Cross-Context Review: Improving LLM Output Quality by Separating Production and Review Sessions

Mar 12, 2026•Tae-Eun Song•View PDF

TL;DR Highlight

LLMs fail to catch errors when reviewing their own outputs in the same session — but review in a fresh session pushes F1 up to 28.6%.

Who Should Read

Engineers building LLM-based review or quality-checking pipelines, and researchers studying self-correction and self-evaluation in language models.

Core Mechanics

LLMs reviewing their own outputs in the same conversation context fail to catch errors they just made — cognitive and contextual bias causes them to echo their own mistakes
Starting a fresh session (no shared context with the generation session) significantly improves error detection rate
Fresh-session review achieved F1 of 28.6% on catching generation errors, vs near-zero for same-session review
The effect holds across multiple model families and task types
This has direct implications for how LLM quality-check pipelines should be architected
Simple prompt-based self-correction in the same session is largely ineffective

Evidence

Same-session self-review F1 near zero across tested models and tasks
Fresh-session review achieves F1 28.6% on the same error detection task
Results consistent across multiple LLM families tested
Task-level analysis shows the gap is widest for factual and reasoning errors

How to Apply

When building LLM review pipelines, always use a separate API call / fresh session context for the reviewer, never the same conversation thread
Consider using a different model instance or system prompt for the reviewer role to maximize independence from the generator
Same-session 'check your work' prompting is unreliable — architect review as a distinct, stateless step

Code Example

snippet

# CCR Review Prompt Template (based on paper Appendix A)
CCR_REVIEW_PROMPT = """
Review the following {artifact_type} from a fresh perspective:

1. Factual accuracy: Are numbers, names, dates, and technical claims correct?
2. Internal consistency: Are there contradictions or terminology mismatches?
3. Contextual fitness: Would this work correctly in its intended environment?
4. Audience perspective: Could the target reader misinterpret any part?
5. Completeness: Is anything important missing?

For each issue found, provide:
- Location (line number or section)
- Description of the error
- Type (FACT/CONS/CTXT/RCVR/MISS)
- Severity (Critical/Major/Minor)
- Suggested fix

--- ARTIFACT START ---
{artifact_content}
--- ARTIFACT END ---
"""

# CCR Application Example (OpenAI API)
from openai import OpenAI

def cross_context_review(artifact_content: str, artifact_type: str = "code") -> str:
    """
    New client instance = new context.
    Never include production conversation history in messages.
    """
    client = OpenAI()  # New session — no previous conversation history
    
    prompt = CCR_REVIEW_PROMPT.format(
        artifact_type=artifact_type,
        artifact_content=artifact_content
    )
    
    response = client.chat.completions.create(
        model="gpt-4o",
        messages=[
            # Important: Do NOT include production session message history!
            {"role": "user", "content": prompt}
        ]
    )
    return response.choices[0].message.content

# Usage
generated_code = """
def get_business_days(start, end):
    count = 0
    for d in range((end - start).days):
        if (start + timedelta(d)).weekday() >= 6:  # Bug: should be 5
            continue
        count += 1
    return count
"""

review_result = cross_context_review(generated_code, artifact_type="Python function")
print(review_result)

Terminology

Self-correctionThe ability of an LLM to identify and fix mistakes in its own previous outputs, either in the same or a separate context.

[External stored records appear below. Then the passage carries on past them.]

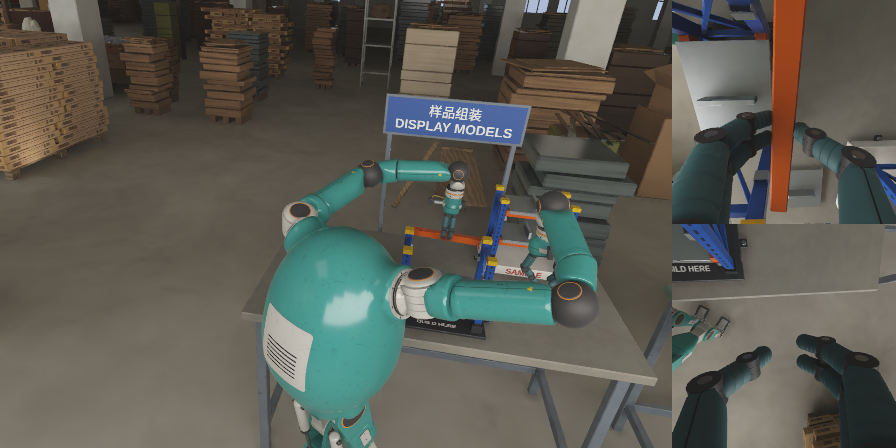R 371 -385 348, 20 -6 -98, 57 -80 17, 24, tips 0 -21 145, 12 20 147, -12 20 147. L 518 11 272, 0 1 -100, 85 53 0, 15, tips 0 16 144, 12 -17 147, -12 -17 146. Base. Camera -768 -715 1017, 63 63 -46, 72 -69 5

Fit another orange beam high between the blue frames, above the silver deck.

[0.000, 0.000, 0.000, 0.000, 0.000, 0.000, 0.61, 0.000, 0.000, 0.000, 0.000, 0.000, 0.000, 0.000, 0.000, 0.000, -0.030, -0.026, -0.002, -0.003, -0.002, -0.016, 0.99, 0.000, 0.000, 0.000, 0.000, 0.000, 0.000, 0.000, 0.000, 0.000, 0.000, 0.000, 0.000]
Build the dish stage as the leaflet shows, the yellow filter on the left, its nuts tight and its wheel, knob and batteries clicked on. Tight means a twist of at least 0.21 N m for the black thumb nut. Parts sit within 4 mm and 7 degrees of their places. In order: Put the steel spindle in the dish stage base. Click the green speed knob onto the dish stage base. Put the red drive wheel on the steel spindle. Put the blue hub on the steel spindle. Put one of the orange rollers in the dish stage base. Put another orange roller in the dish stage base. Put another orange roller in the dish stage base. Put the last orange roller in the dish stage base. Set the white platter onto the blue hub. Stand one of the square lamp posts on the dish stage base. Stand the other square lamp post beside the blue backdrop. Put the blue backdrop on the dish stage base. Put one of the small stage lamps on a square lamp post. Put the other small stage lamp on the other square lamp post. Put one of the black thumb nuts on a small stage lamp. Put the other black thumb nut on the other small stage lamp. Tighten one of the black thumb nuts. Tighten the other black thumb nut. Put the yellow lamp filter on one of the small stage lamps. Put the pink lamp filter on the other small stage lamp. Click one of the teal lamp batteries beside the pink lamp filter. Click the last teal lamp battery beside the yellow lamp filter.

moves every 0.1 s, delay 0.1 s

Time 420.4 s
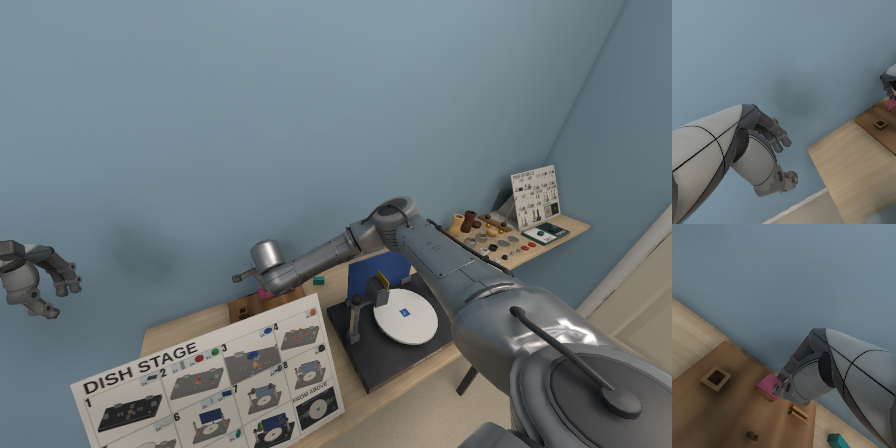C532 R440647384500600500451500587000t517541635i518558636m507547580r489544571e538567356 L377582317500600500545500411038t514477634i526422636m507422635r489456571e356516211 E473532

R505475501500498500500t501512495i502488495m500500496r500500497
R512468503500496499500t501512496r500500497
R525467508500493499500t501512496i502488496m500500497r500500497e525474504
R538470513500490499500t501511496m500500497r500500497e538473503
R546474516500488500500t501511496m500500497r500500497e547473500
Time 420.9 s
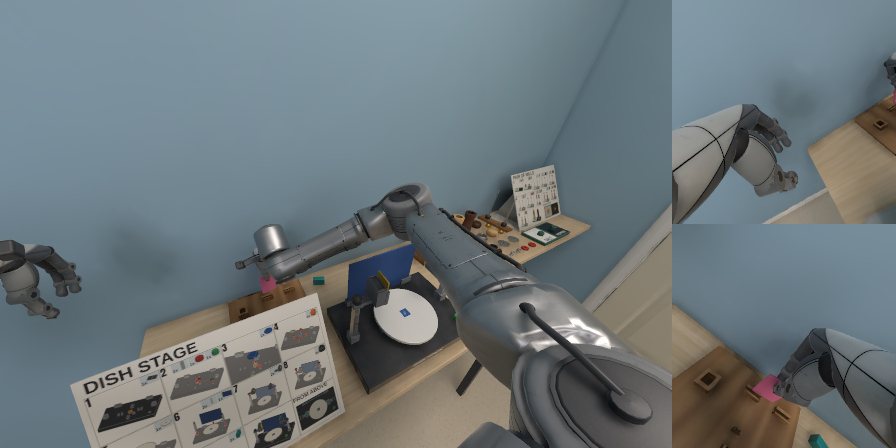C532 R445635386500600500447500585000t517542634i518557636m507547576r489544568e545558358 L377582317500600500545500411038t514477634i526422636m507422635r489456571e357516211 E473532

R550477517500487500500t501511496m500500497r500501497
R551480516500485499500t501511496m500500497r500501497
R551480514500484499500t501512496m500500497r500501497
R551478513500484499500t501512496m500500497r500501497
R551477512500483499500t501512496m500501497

Fresh Session ReviewSending the generated content to a new LLM conversation with no memory of how it was generated, removing contextual bias.

F1 ScoreHarmonic mean of precision and recall — used here to measure how well the reviewer finds real errors without too many false alarms.

Contextual BiasThe tendency for an LLM to be influenced by its own previous outputs in the same conversation, making it harder to critically evaluate them.

Original Abstract (Expand)

Large language models struggle to catch errors in their own outputs when the review happens in the same session that produced them. This paper introduces Cross-Context Review (CCR), a straightforward method where the review is conducted in a fresh session with no access to the production conversation history. We ran a controlled experiment: 30 artifacts (code, technical documents, presentation scripts) with 150 injected errors, tested under four review conditions -- same-session Self-Review (SR), repeated Self-Review (SR2), context-aware Subagent Review (SA), and Cross-Context Review (CCR). Over 360 reviews, CCR reached an F1 of 28.6%, outperforming SR (24.6%, p=0.008, d=0.52), SR2 (21.7%, p<0.001, d=0.72), and SA (23.8%, p=0.004, d=0.57). The SR2 result matters most for interpretation: reviewing twice in the same session did not beat reviewing once (p=0.11), which rules out repetition as an explanation for CCR's advantage. The benefit comes from context separation itself. CCR works with any model, needs no infrastructure, and costs only one extra session.